Section 4 of the above Act was amended by Senate Bill No.63, Acts 49th Leg., R.S. 1945, ch. 35, p.52, which reads as follows:

"Sec. 4. Establishment of Juvenile Courts. There is hereby established as follows, in each county of the state, a court of record to be known as the Juvenile Court, having such jurisdiction as may be necessary to carry out the provisions of this Act.
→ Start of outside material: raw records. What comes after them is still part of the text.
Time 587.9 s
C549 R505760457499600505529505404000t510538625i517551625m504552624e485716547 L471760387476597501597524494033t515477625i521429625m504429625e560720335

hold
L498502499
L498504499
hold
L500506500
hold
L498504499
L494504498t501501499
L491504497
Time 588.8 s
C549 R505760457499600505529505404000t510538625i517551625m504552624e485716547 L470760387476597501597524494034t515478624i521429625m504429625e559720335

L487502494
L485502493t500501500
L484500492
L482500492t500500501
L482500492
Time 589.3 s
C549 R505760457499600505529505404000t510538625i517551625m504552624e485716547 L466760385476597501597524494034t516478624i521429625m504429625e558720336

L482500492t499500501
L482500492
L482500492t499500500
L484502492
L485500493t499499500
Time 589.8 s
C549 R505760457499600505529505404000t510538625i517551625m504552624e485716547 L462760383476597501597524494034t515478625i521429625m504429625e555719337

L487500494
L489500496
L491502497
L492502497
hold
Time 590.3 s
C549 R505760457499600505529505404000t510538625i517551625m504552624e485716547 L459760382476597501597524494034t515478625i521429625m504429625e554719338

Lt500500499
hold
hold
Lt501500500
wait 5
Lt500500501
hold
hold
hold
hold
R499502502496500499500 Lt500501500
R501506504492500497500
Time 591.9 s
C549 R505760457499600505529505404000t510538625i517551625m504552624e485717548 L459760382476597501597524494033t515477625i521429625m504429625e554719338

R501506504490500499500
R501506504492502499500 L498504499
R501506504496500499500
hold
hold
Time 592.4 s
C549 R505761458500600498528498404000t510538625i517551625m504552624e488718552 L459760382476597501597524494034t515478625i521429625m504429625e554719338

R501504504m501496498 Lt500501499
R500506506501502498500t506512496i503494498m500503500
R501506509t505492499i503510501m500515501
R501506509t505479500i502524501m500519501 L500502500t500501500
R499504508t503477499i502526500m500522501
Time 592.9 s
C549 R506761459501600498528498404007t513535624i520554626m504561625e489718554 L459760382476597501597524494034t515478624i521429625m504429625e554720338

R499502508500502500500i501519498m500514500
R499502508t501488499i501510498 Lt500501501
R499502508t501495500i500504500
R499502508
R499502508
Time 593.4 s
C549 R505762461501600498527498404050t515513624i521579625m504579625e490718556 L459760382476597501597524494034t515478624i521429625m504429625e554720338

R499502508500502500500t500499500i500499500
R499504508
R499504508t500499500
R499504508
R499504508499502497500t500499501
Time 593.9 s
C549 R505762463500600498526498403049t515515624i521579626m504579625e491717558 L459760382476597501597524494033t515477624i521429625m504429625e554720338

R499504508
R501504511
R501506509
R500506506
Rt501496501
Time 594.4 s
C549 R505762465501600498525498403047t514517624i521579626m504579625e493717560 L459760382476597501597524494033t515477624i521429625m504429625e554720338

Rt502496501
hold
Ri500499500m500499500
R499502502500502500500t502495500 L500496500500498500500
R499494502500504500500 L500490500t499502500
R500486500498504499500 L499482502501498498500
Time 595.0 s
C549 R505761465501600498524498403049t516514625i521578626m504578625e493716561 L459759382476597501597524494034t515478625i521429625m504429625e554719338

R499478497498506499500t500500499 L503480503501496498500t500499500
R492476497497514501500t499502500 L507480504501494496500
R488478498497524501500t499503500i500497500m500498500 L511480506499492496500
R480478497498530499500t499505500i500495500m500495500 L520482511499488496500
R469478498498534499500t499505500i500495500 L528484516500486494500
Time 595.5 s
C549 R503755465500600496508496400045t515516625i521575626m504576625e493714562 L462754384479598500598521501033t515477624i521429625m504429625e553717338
"'In counties having juvenile boards, such boards may designate the County Court or one or more of the District Courts or Criminal District Courts to be the Juvenile Court or Courts for such county, and such designation may be changed from time to time by such juvenile boards. In all other counties the District Court or the County Court shall be the Juvenile Court as agreed between the judges of such respective courts, but until such time such County Court and District Court shall have concurrent jurisdiction in cases of children coming within the terms of this Act.

"'Said Criminal District Courts and the judges thereof shall have the same jurisdiction, powers, authority and duties as is now or may be conferred upon District Courts in regard to such children.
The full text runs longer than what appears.